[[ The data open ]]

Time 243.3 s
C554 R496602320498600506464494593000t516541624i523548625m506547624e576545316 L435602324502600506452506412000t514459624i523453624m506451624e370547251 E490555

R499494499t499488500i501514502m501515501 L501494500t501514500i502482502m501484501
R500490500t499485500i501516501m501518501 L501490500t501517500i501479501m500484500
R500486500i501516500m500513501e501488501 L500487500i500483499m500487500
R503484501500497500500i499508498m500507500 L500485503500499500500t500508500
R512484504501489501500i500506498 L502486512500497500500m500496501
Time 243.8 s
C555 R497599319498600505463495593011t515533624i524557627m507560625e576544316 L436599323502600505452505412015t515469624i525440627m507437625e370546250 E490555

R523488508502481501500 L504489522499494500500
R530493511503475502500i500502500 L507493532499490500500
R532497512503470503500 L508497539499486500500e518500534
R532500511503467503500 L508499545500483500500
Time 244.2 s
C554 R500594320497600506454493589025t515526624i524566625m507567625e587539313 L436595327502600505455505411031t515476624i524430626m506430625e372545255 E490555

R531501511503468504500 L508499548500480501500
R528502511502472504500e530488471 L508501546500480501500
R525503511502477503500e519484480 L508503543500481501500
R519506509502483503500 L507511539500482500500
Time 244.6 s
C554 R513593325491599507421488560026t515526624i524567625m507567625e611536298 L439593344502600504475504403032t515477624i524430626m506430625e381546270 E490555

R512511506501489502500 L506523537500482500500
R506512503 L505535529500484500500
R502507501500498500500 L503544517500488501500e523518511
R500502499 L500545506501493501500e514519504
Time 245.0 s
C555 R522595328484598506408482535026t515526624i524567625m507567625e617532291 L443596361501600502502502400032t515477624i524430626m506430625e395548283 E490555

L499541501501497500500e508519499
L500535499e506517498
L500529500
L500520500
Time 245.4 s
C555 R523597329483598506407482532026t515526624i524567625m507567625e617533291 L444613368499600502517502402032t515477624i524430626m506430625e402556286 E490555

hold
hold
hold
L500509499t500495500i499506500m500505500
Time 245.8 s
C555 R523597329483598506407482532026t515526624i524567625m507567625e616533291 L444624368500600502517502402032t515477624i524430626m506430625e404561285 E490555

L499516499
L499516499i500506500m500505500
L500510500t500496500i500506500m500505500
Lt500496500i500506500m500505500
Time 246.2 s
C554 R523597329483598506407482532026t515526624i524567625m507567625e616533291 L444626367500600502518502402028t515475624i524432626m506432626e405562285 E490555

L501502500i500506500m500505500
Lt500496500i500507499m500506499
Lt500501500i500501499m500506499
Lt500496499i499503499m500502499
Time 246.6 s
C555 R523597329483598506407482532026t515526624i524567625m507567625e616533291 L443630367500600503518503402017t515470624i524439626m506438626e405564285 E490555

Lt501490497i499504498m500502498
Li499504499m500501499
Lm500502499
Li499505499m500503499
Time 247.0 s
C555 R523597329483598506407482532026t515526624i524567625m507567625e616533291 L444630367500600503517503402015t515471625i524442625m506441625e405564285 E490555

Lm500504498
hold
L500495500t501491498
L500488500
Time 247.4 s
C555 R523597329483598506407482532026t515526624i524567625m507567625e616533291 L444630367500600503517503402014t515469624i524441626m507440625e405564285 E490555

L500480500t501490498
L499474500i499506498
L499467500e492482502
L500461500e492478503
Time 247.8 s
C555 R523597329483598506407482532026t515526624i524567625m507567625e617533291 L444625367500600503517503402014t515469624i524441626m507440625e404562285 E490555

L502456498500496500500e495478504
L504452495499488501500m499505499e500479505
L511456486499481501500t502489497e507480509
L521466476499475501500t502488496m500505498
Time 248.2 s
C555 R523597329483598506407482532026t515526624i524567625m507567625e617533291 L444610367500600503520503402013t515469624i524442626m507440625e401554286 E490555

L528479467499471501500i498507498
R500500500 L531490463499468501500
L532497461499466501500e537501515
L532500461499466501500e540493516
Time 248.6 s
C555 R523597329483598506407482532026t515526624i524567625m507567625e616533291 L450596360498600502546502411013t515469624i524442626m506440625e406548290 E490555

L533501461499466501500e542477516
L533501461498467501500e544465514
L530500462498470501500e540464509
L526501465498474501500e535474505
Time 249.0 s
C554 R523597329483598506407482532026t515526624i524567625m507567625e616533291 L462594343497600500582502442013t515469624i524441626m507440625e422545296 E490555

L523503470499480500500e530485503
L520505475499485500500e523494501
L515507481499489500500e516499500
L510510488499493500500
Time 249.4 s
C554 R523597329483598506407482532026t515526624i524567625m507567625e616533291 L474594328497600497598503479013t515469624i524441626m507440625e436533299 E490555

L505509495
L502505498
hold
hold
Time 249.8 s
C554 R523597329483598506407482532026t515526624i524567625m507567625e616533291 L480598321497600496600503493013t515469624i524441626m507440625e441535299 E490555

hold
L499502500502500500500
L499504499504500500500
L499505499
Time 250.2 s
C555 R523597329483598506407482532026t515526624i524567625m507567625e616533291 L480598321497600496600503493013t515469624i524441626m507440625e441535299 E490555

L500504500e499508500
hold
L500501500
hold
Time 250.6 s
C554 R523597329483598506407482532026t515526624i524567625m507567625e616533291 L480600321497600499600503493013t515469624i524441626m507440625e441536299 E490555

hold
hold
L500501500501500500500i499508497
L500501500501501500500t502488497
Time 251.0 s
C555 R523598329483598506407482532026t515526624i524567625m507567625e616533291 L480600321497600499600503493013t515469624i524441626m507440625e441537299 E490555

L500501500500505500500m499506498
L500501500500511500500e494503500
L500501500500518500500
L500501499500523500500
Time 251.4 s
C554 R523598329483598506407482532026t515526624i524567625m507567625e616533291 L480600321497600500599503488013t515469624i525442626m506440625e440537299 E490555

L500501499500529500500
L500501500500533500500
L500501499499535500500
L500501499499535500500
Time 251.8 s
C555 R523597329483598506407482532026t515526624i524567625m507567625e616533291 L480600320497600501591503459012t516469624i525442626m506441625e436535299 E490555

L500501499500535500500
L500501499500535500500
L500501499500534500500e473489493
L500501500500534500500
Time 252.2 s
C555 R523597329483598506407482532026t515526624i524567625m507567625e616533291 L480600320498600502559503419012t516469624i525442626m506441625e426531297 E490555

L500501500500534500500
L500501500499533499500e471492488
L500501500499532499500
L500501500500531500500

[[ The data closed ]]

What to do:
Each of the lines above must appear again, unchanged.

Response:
Time 243.3 s
C554 R496602320498600506464494593000t516541624i523548625m506547624e576545316 L435602324502600506452506412000t514459624i523453624m506451624e370547251 E490555

R499494499t499488500i501514502m501515501 L501494500t501514500i502482502m501484501
R500490500t499485500i501516501m501518501 L501490500t501517500i501479501m500484500
R500486500i501516500m500513501e501488501 L500487500i500483499m500487500
R503484501500497500500i499508498m500507500 L500485503500499500500t500508500
R512484504501489501500i500506498 L502486512500497500500m500496501
Time 243.8 s
C555 R497599319498600505463495593011t515533624i524557627m507560625e576544316 L436599323502600505452505412015t515469624i525440627m507437625e370546250 E490555

R523488508502481501500 L504489522499494500500
R530493511503475502500i500502500 L507493532499490500500
R532497512503470503500 L508497539499486500500e518500534
R532500511503467503500 L508499545500483500500
Time 244.2 s
C554 R500594320497600506454493589025t515526624i524566625m507567625e587539313 L436595327502600505455505411031t515476624i524430626m506430625e372545255 E490555

R531501511503468504500 L508499548500480501500
R528502511502472504500e530488471 L508501546500480501500
R525503511502477503500e519484480 L508503543500481501500
R519506509502483503500 L507511539500482500500
Time 244.6 s
C554 R513593325491599507421488560026t515526624i524567625m507567625e611536298 L439593344502600504475504403032t515477624i524430626m506430625e381546270 E490555

R512511506501489502500 L506523537500482500500
R506512503 L505535529500484500500
R502507501500498500500 L503544517500488501500e523518511
R500502499 L500545506501493501500e514519504
Time 245.0 s
C555 R522595328484598506408482535026t515526624i524567625m507567625e617532291 L443596361501600502502502400032t515477624i524430626m506430625e395548283 E490555

L499541501501497500500e508519499
L500535499e506517498
L500529500
L500520500
Time 245.4 s
C555 R523597329483598506407482532026t515526624i524567625m507567625e617533291 L444613368499600502517502402032t515477624i524430626m506430625e402556286 E490555

hold
hold
hold
L500509499t500495500i499506500m500505500
Time 245.8 s
C555 R523597329483598506407482532026t515526624i524567625m507567625e616533291 L444624368500600502517502402032t515477624i524430626m506430625e404561285 E490555

L499516499
L499516499i500506500m500505500
L500510500t500496500i500506500m500505500
Lt500496500i500506500m500505500
Time 246.2 s
C554 R523597329483598506407482532026t515526624i524567625m507567625e616533291 L444626367500600502518502402028t515475624i524432626m506432626e405562285 E490555

L501502500i500506500m500505500
Lt500496500i500507499m500506499
Lt500501500i500501499m500506499
Lt500496499i499503499m500502499
Time 246.6 s
C555 R523597329483598506407482532026t515526624i524567625m507567625e616533291 L443630367500600503518503402017t515470624i524439626m506438626e405564285 E490555

Lt501490497i499504498m500502498
Li499504499m500501499
Lm500502499
Li499505499m500503499
Time 247.0 s
C555 R523597329483598506407482532026t515526624i524567625m507567625e616533291 L444630367500600503517503402015t515471625i524442625m506441625e405564285 E490555

Lm500504498
hold
L500495500t501491498
L500488500
Time 247.4 s
C555 R523597329483598506407482532026t515526624i524567625m507567625e616533291 L444630367500600503517503402014t515469624i524441626m507440625e405564285 E490555

L500480500t501490498
L499474500i499506498
L499467500e492482502
L500461500e492478503
Time 247.8 s
C555 R523597329483598506407482532026t515526624i524567625m507567625e617533291 L444625367500600503517503402014t515469624i524441626m507440625e404562285 E490555

L502456498500496500500e495478504
L504452495499488501500m499505499e500479505
L511456486499481501500t502489497e507480509
L521466476499475501500t502488496m500505498
Time 248.2 s
C555 R523597329483598506407482532026t515526624i524567625m507567625e617533291 L444610367500600503520503402013t515469624i524442626m507440625e401554286 E490555

L528479467499471501500i498507498
R500500500 L531490463499468501500
L532497461499466501500e537501515
L532500461499466501500e540493516
Time 248.6 s
C555 R523597329483598506407482532026t515526624i524567625m507567625e616533291 L450596360498600502546502411013t515469624i524442626m506440625e406548290 E490555

L533501461499466501500e542477516
L533501461498467501500e544465514
L530500462498470501500e540464509
L526501465498474501500e535474505
Time 249.0 s
C554 R523597329483598506407482532026t515526624i524567625m507567625e616533291 L462594343497600500582502442013t515469624i524441626m507440625e422545296 E490555

L523503470499480500500e530485503
L520505475499485500500e523494501
L515507481499489500500e516499500
L510510488499493500500
Time 249.4 s
C554 R523597329483598506407482532026t515526624i524567625m507567625e616533291 L474594328497600497598503479013t515469624i524441626m507440625e436533299 E490555

L505509495
L502505498
hold
hold
Time 249.8 s
C554 R523597329483598506407482532026t515526624i524567625m507567625e616533291 L480598321497600496600503493013t515469624i524441626m507440625e441535299 E490555

hold
L499502500502500500500
L499504499504500500500
L499505499
Time 250.2 s
C555 R523597329483598506407482532026t515526624i524567625m507567625e616533291 L480598321497600496600503493013t515469624i524441626m507440625e441535299 E490555

L500504500e499508500
hold
L500501500
hold
Time 250.6 s
C554 R523597329483598506407482532026t515526624i524567625m507567625e616533291 L480600321497600499600503493013t515469624i524441626m507440625e441536299 E490555

hold
hold
L500501500501500500500i499508497
L500501500501501500500t502488497
Time 251.0 s
C555 R523598329483598506407482532026t515526624i524567625m507567625e616533291 L480600321497600499600503493013t515469624i524441626m507440625e441537299 E490555

L500501500500505500500m499506498
L500501500500511500500e494503500
L500501500500518500500
L500501499500523500500
Time 251.4 s
C554 R523598329483598506407482532026t515526624i524567625m507567625e616533291 L480600321497600500599503488013t515469624i525442626m506440625e440537299 E490555

L500501499500529500500
L500501500500533500500
L500501499499535500500
L500501499499535500500
Time 251.8 s
C555 R523597329483598506407482532026t515526624i524567625m507567625e616533291 L480600320497600501591503459012t516469624i525442626m506441625e436535299 E490555

L500501499500535500500
L500501499500535500500
L500501499500534500500e473489493
L500501500500534500500
Time 252.2 s
C555 R523597329483598506407482532026t515526624i524567625m507567625e616533291 L480600320498600502559503419012t516469624i525442626m506441625e426531297 E490555

L500501500500534500500
L500501500499533499500e471492488
L500501500499532499500
L500501500500531500500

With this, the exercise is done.